The compound's significance extends beyond pharmaceutical applications into materials science. Quinoline derivatives are known for their ability to form coordination complexes with metal ions, which has led to their exploration as luminescent materials and catalysts. Specifically, complexes formed between 8-bromoquinoline and transition metals such as copper and zinc have shown promise in optoelectronic devices due to their emission properties. These findings highlight the compound's potential in developing advanced materials for sensors and light-emitting technologies.
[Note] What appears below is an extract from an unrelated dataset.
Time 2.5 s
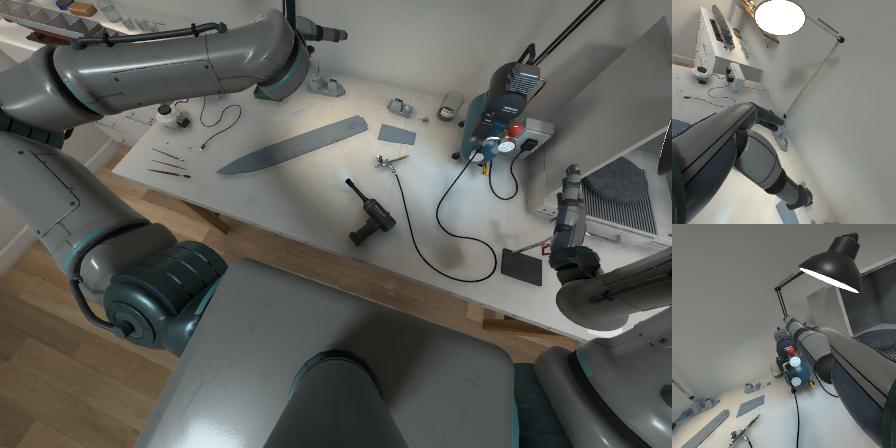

Recent advancements in synthetic methodologies have further enhanced the utility of 8-Bromoquinoline. Transition-metal-catalyzed cross-coupling reactions, particularly palladium-catalyzed Suzuki-Miyaura and Heck couplings, have enabled the efficient construction of complex quinoline derivatives from 8-bromoquinoline precursors. These techniques have been instrumental in generating libraries of novel compounds for high-throughput screening, accelerating the discovery process in drug development.
The incorporation of computational chemistry techniques has also played a pivotal role in optimizing derivatives of 8-bromoquinoline for therapeutic applications. Molecular modeling studies have helped elucidate binding interactions between quinoline-based compounds and biological targets, providing insights into structure-activity relationships. This computational approach has guided synthetic efforts toward designing more potent and selective agents with improved pharmacokinetic profiles.
In conclusion, 8-Bromoquinoline (CAS No. 16567-18-3) represents a cornerstone molecule in modern chemical biology and medicinal chemistry. Its unique structural features enable diverse synthetic manipulations, making it an indispensable tool for developing innovative therapeutics across multiple disease areas. As research continues to uncover new applications for this versatile intermediate, its importance is poised to grow further, driving advancements in both academic research and industrial drug development pipelines.